In [4]: x+= (1, 2, 3)

In [5]: x
Out[5]: (0, 1, 2, 3)

In [6]: id(x)
Out[6]: 155544960L

In the above example, the results from id confirm that the length-4 tuple is a different object from the original length-1 tuple, i.e., the new x begins at a different address in memory, and the memory that held the original x has been released. (Because Python is dynamically-typed, the object name, type, and other meta-data must be stored, with the consequence that any Python object—even a length-0 tuple—occupies memory).

One would at this point be entitled to suspect that the tuple is simply a cripled version of the list. The Section on "Mutable and Immutable Objects" below will explain why tuples are necessary.

3.4 Sets

When the order of the items is not important and no item appears more than once, the set data structure is often a better choice than the list. The Python set supports all of the standard operations of mathematical set theory, including union, intersection, difference, and testing for membership.

In the following example, I create a set containing three items, test for membership of an item that is not present, add the missing item, and then test again.

In [1]: x= set(['cat', 'dog', 3])

In [2]: x
Out[2]: {3, 'cat', 'dog'}

In [3]: 'fish' in x
Out[3]: False

In [4]: x.add('fish')

In [5]: x
Out[5]: {3, 'cat', 'dog', 'fish'}

In [6]: 'fish' in x
Out[6]: True

Because the Python set is implemented using a hash table, the time to insert an item or test for the presence of an item is independent of the number of items stored. The time to insert an item or test for the presence of an item at a random position in a list is essentially proportional to the length of the list. In computer science terminology, when required CPU time for an operation is essentially independent of the size of a data structure, this is known as O(1) performance, while the situation where required CPU time is proportional to size is known as O(n) performance. (More precisely, f(n)= O(g(n)) means that f(n) is overbounded by a constant multiple of g(n) in the limit of large n).

I wrote a small Python script that loads a 181,000-word spelling dictionary, stores it as either a list or a set, and measures the time to look up the word zeitgeist in each. (I picked this word because it appears near the end of the dictionary). The source code follows:

import timeit

setup= """
with open('large.txt', 'r') as FILE:
    words= [word.rstrip() for word in FILE]"""

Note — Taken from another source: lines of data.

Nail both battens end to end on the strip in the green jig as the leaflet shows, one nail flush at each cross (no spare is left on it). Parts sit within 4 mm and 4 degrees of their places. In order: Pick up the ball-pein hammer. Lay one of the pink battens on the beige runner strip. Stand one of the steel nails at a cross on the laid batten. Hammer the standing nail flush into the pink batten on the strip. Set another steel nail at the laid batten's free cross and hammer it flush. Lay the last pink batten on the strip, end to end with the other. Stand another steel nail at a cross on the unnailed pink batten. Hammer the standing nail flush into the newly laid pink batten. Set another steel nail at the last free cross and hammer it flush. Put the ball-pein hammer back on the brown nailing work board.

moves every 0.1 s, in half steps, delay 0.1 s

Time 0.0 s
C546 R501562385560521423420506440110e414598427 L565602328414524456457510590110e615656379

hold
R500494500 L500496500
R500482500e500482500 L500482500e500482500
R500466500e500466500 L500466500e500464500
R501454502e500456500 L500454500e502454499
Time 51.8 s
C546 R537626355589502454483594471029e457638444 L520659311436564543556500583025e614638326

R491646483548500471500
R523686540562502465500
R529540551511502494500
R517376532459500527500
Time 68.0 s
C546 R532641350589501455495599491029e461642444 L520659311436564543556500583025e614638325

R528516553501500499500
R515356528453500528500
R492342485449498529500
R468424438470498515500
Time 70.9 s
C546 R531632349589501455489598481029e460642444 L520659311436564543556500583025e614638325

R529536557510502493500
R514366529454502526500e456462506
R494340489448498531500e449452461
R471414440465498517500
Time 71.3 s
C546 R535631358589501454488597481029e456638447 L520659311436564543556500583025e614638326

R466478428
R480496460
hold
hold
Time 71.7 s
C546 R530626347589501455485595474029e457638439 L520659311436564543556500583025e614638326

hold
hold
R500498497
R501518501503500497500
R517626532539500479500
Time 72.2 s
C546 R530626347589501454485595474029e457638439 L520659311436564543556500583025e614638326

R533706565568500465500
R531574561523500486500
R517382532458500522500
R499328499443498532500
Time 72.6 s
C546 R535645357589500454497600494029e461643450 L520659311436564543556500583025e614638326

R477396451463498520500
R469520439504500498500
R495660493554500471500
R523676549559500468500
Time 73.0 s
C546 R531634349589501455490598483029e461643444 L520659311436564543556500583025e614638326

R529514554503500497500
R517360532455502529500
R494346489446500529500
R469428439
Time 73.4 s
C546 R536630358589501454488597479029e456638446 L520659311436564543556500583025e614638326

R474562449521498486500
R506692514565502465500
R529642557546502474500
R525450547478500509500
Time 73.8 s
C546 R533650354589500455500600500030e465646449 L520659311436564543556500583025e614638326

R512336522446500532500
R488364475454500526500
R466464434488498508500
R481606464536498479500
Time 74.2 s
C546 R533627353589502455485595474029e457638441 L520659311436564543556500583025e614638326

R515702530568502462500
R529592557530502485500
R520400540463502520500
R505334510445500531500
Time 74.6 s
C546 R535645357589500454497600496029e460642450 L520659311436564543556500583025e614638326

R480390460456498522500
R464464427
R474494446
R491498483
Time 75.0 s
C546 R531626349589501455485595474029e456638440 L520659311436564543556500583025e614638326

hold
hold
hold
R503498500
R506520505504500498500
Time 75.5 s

t_list= timeit.repeat(stmt="'zeitgeist' in words", setup=setup, repeat=1, number=2000)

setup= """
with open('large.txt', 'r') as FILE:
    words= set([word.rstrip() for word in FILE])"""

t_set= timeit.repeat(stmt="'zeitgeist' in words", setup=setup, repeat=1, number=2000)

print("Ratio= %.1f" % (t_list[0] / t_set[0]))

The result shows that runtime performance is over 50,000 times faster with the set! The secondary moral of this story is that the difference between O(1) and O(n) performance is substantial if n is sufficiently large.

3.5 Arrays

3.5.1 Introduction

Support for arrays is not part of Python itself, but is provided through the widely-used NumPy library. An array (type=numpy.ndarray) can have any number of dimensions. (Unlike Matlab, which requires that an array have at least two dimensions, a NumPy array can be 1-D or even 0-D; a 0-D array is more or less equivalent to a scalar). A given array typically stores elements that are all of the same type (and size), but we will see that that an array can also store items of multiple types.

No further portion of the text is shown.